Por otro lado, existen naves más sofisticadas denominadas biomiméticas, y que fueron diseñadas para camuflarse. Estas partículas se recubren con membranas de células reales, como las de los eritrocitos o neutrófilos, lo que les permite pasar desapercibidas por el sistema inmunológico y navegar con gran precisión hacia sitios de inflamación o daño cerebral. También existen naves “vivientes”, es decir, células circulantes como glóbulos rojos, plaquetas o células madre, que funcionan como cápsulas naturales para transportar fármacos. Estas son biodegradables pero resistentes, con capacidad para mantener sus cargas por largos periodos, aunque el desafío es evitar que se rompan en el camino y liberen prematuramente su contenido.

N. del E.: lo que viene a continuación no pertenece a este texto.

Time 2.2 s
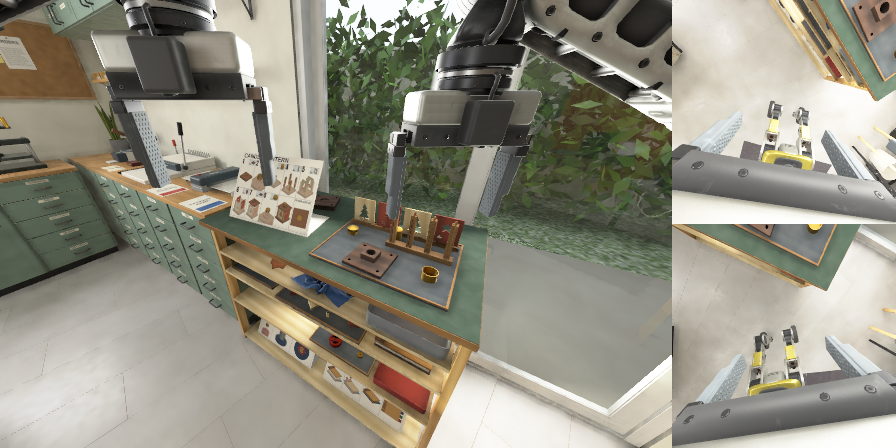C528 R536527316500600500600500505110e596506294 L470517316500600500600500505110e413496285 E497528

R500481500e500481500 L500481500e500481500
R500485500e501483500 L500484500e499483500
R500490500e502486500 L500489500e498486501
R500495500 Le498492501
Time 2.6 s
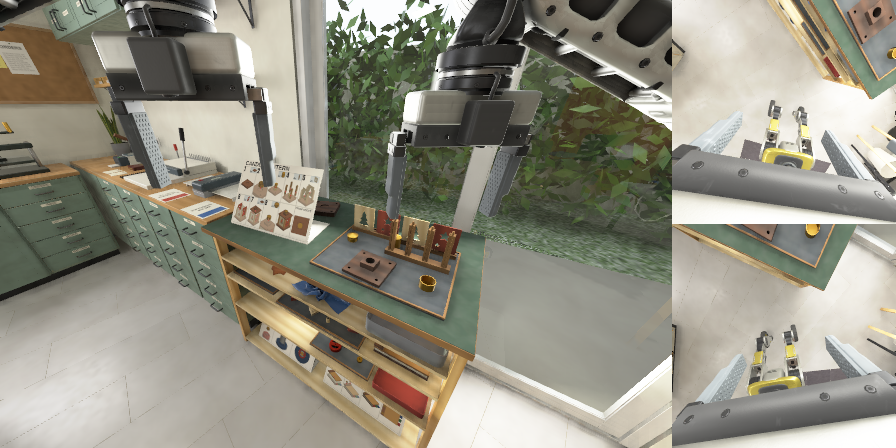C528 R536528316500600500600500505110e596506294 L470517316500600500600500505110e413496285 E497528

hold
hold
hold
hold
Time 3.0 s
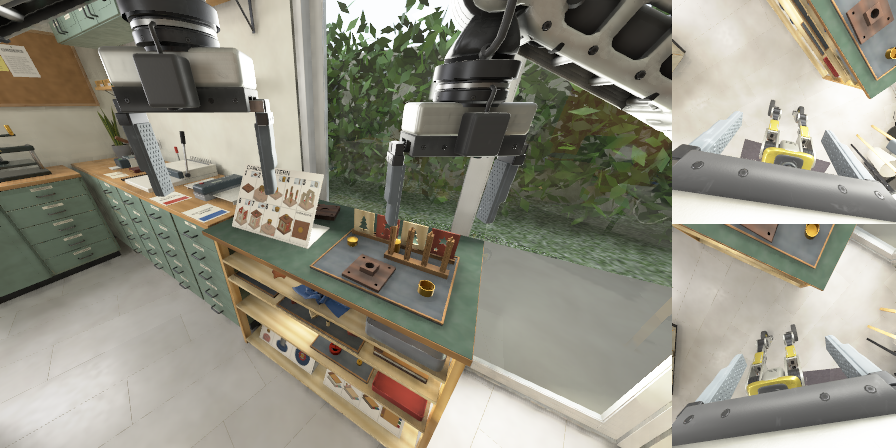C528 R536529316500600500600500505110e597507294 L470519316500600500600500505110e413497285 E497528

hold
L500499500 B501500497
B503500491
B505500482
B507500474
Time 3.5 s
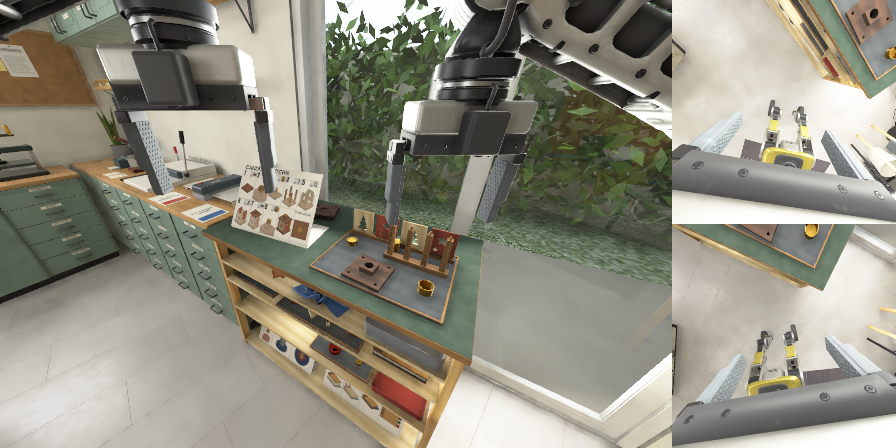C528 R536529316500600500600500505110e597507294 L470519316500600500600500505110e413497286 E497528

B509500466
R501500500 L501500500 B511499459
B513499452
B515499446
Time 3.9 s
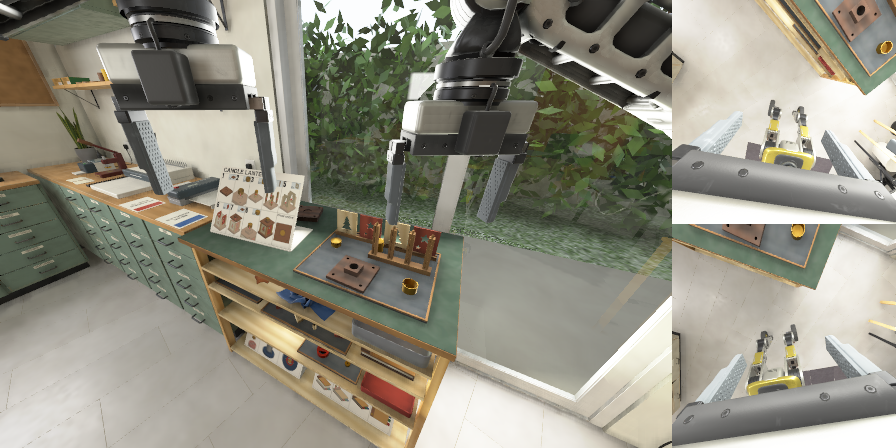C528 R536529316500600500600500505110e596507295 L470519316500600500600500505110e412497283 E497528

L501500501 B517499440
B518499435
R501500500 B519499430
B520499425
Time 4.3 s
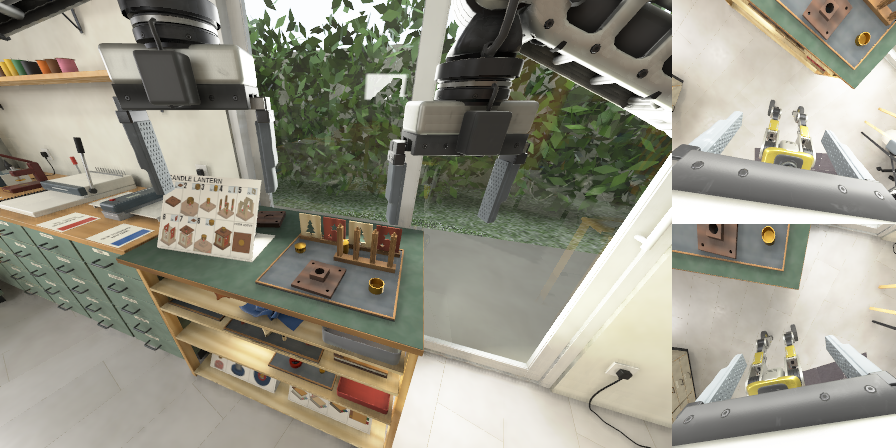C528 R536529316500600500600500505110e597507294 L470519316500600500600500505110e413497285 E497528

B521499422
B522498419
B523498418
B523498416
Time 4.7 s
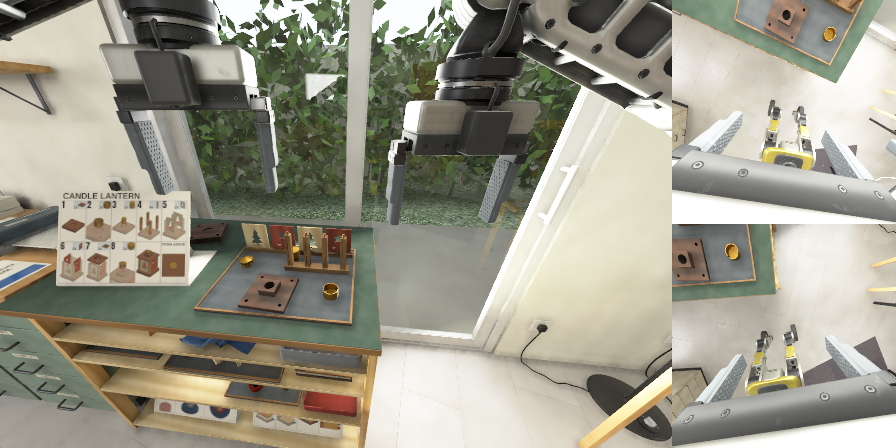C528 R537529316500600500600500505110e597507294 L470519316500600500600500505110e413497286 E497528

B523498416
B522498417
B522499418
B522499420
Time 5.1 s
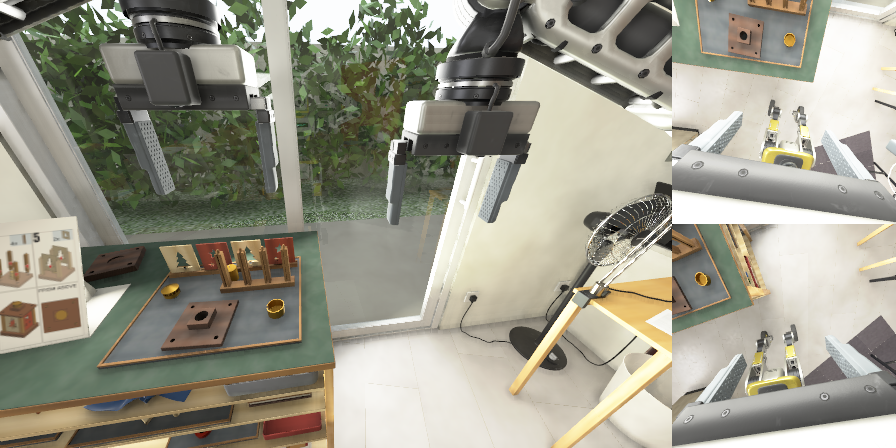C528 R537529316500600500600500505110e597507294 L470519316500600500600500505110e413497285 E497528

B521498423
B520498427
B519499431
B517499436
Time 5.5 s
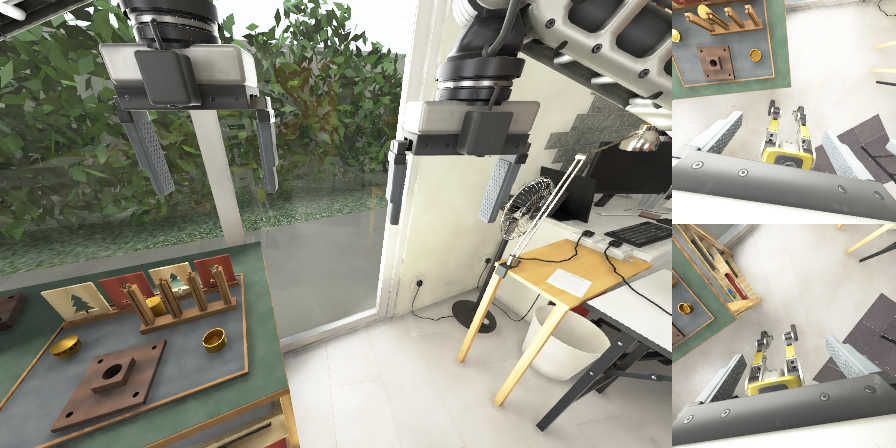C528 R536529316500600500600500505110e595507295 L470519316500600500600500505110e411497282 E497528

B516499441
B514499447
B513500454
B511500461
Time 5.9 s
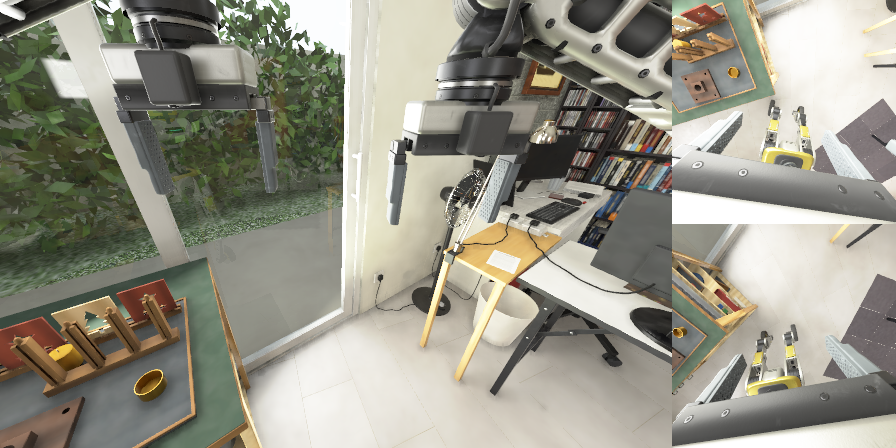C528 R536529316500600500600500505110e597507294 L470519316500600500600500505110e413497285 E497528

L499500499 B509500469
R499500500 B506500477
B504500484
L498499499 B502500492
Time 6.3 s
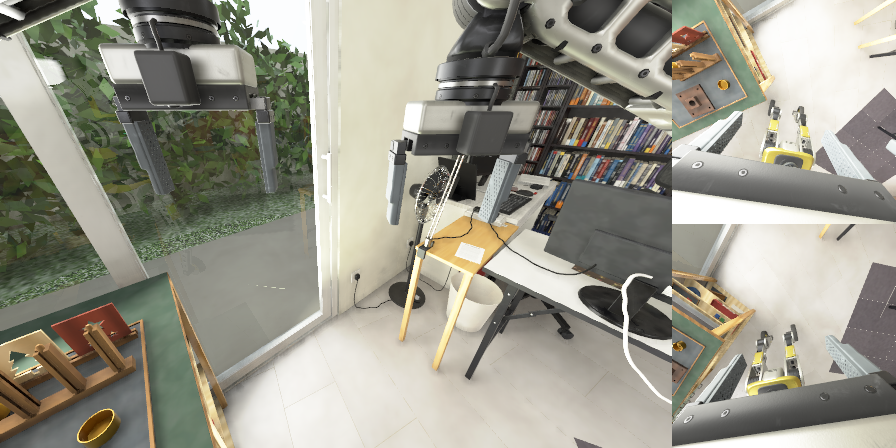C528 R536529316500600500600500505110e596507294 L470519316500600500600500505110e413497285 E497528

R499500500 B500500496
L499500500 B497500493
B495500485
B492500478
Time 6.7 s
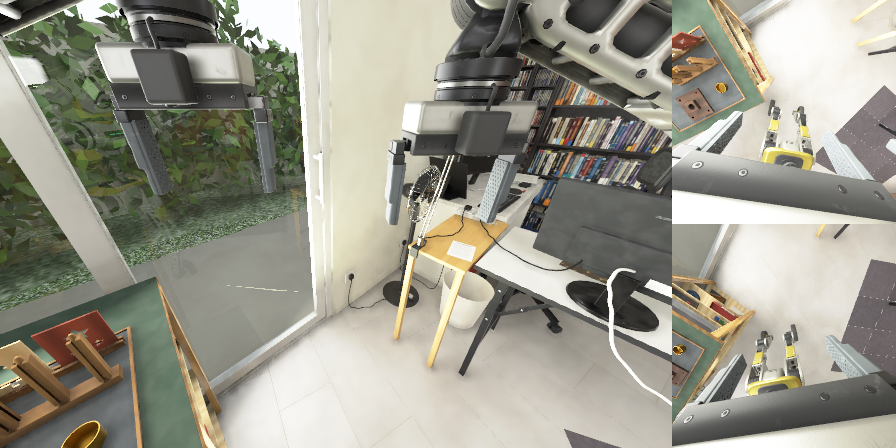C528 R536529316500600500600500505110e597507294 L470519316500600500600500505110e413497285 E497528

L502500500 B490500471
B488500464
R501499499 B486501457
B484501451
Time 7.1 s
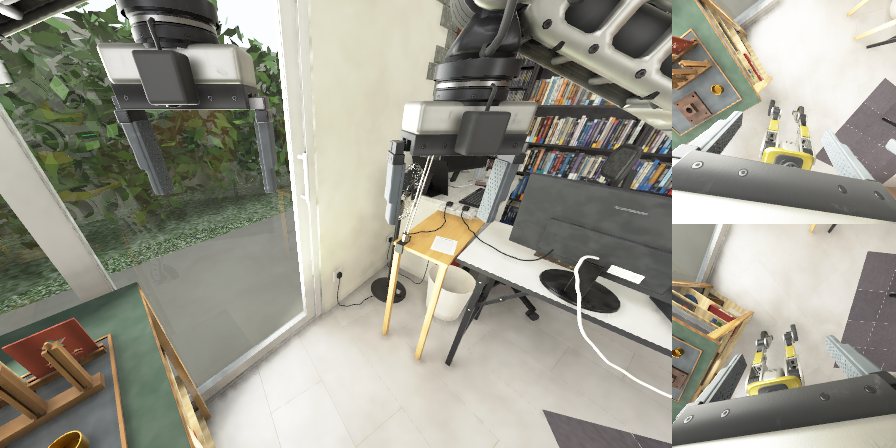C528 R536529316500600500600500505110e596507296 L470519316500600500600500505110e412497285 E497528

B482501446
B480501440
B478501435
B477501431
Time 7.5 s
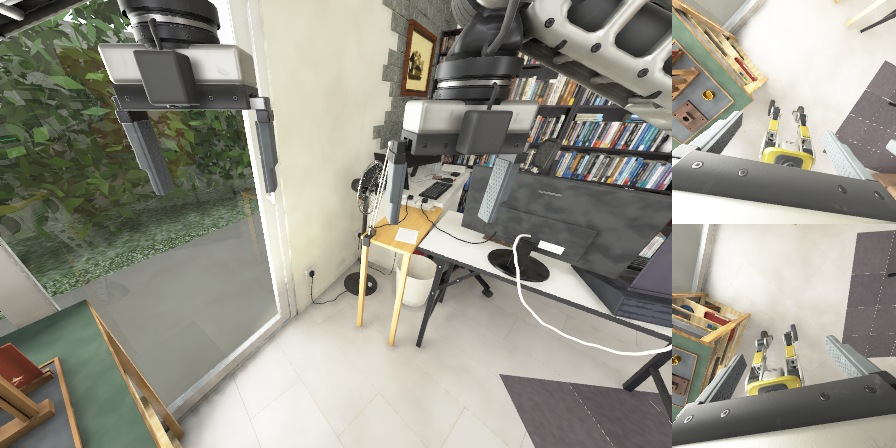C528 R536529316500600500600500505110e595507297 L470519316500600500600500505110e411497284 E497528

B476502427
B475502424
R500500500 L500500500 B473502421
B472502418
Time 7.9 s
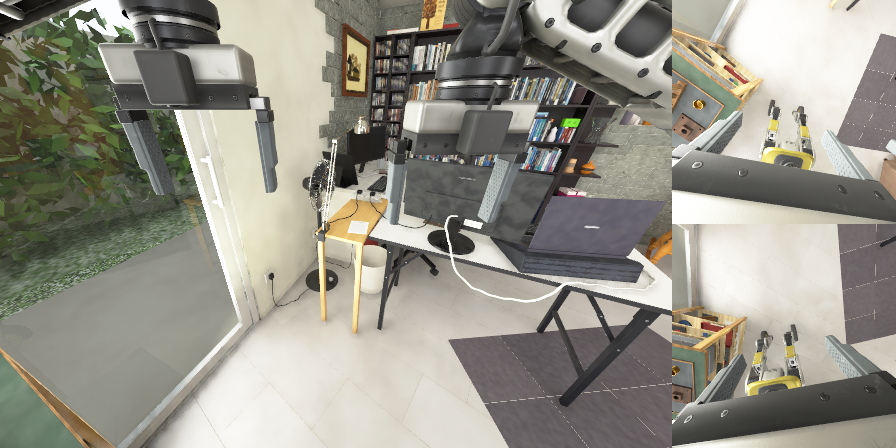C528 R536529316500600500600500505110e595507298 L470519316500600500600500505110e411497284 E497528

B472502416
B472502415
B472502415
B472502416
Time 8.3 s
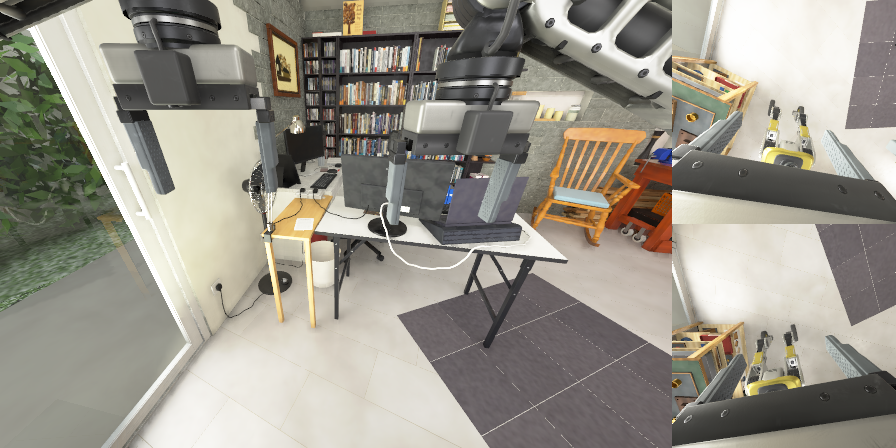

Estos ejemplos, nos remarcan que al igual que en la exploración espacial, el diseño de nanonaves que viajen por la circulación sanguínea requiere creatividad, precisión y pruebas constantes. Porque cada patología cerebral precisa de un fármaco cuyas propiedades fisicoquímicas representan un nuevo reto tecnológico, y por lo tanto, requiere de un transporte especial que la dirija al cerebro en el momento y a la concentración adecuada. Como cada tipo de nanopartícula tiene sus ventajas y limitaciones, el uso de nanomateriales tiene un enorme potencial para superar barreras biológicas y llevar terapias directamente al cerebro. Es así, que el trabajo conjunto entre investigadores de nanomateriales y biomédicos librarán las barreras de un viaje fantástico.